Drawing of the Hereford screen at the 1862 Exhibition. From Illustrated London News, 30 August 1962. It took over 70 men and 5 months to make.  

 






The screen at Salisbury, erected 1869–72, was removed in 1959 and sold as scrap metal.[7]

 

Screen in Salisbury Cathedral .

    Lichfield’s metal screen remains the only one left in place in a cathedral. It has been little altered; there was some restoration in the 1970s. It harks to the new gates of Jerusalem in the Book of Revelation. Like the stalls, reredos, statues, presbytery tiled floor and cathedra it shows off the finest Midlands craftsmanship.



[1] Best remembered for his design of the Midland Hotel at St Pancras and the Albert Memorial. Scott also designed the Workhouse on Trent Valley Road, now part of Samuel Johnson hospital. When appointed he had a staff of 27. After his death his work at Lichfield was continued by his son, John Oldrid Scott, 1841–1913.

[2] There are records of much discussion on the location or not of a screen, its form and material and what it should represent. Opening up the visual aspect of the cathedral was deemed to be paramount. The general view is George Scott more-or-less had his ideas executed. The screen reflects the growing use of ironwork due to its lowered cost of production and manufacture.

[3] He was recognised as a premier metalworker of the 19th-century, yet sadly died in poverty.
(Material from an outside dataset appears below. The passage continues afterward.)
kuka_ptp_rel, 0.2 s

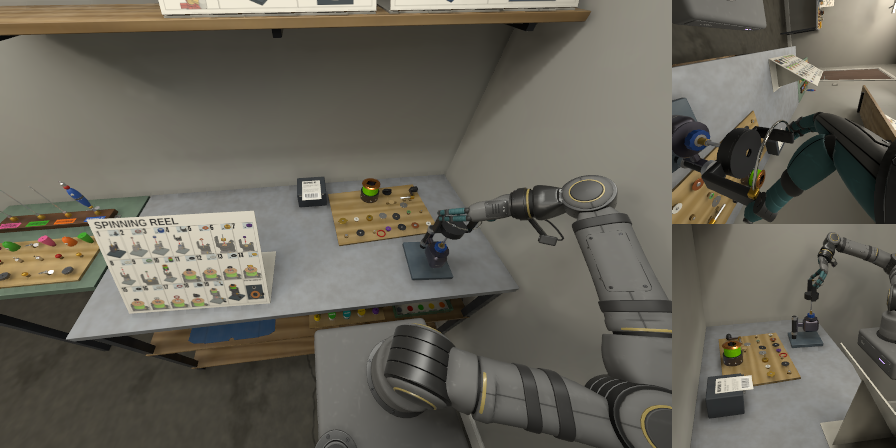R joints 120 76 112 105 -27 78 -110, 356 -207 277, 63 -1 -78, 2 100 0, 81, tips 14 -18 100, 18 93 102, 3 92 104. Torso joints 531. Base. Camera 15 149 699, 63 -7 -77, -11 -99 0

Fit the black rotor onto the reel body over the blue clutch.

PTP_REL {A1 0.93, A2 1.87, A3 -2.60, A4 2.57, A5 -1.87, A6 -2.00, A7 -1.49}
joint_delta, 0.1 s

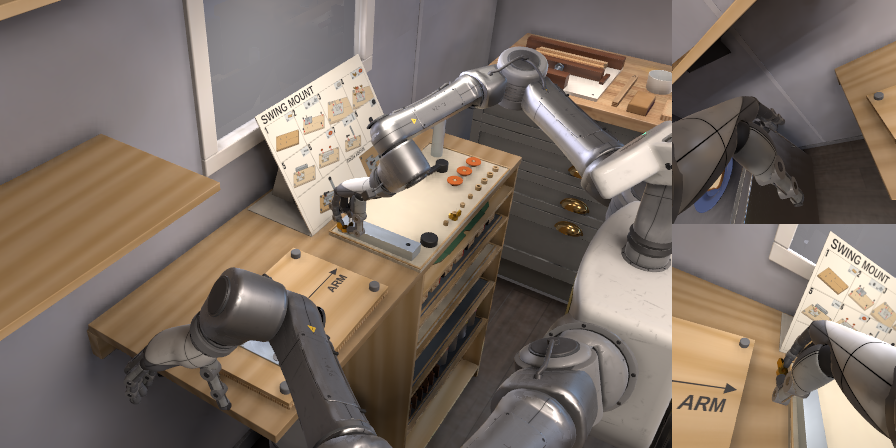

His silver-gilt and enamel chalice exhibited in the Great Exhibition, 1851, launched his career. It is now in the V & A. !n 1867, Coventry held its own International Exhibition, and Skidmore had a large section for his exhibits.

[4] D. Wallington, Scott and Skidmore. The Lichfield legacy. Unpub. article in the Cathedral Library. 44–60.

[5] Angels playing musical instruments is a motif for Chad around the cathedral and particularly in St Chad’s Head Chapel.

[6] Quoted from I. Brown, ‘The Hereford Screen’, Ecclesiology Today. (2014), Issues 47 & 48, 3–44.

[7] R. Mount, ‘Screens and vistas in Cathedral. An old controversy revived’, Country Life, (September, 1960).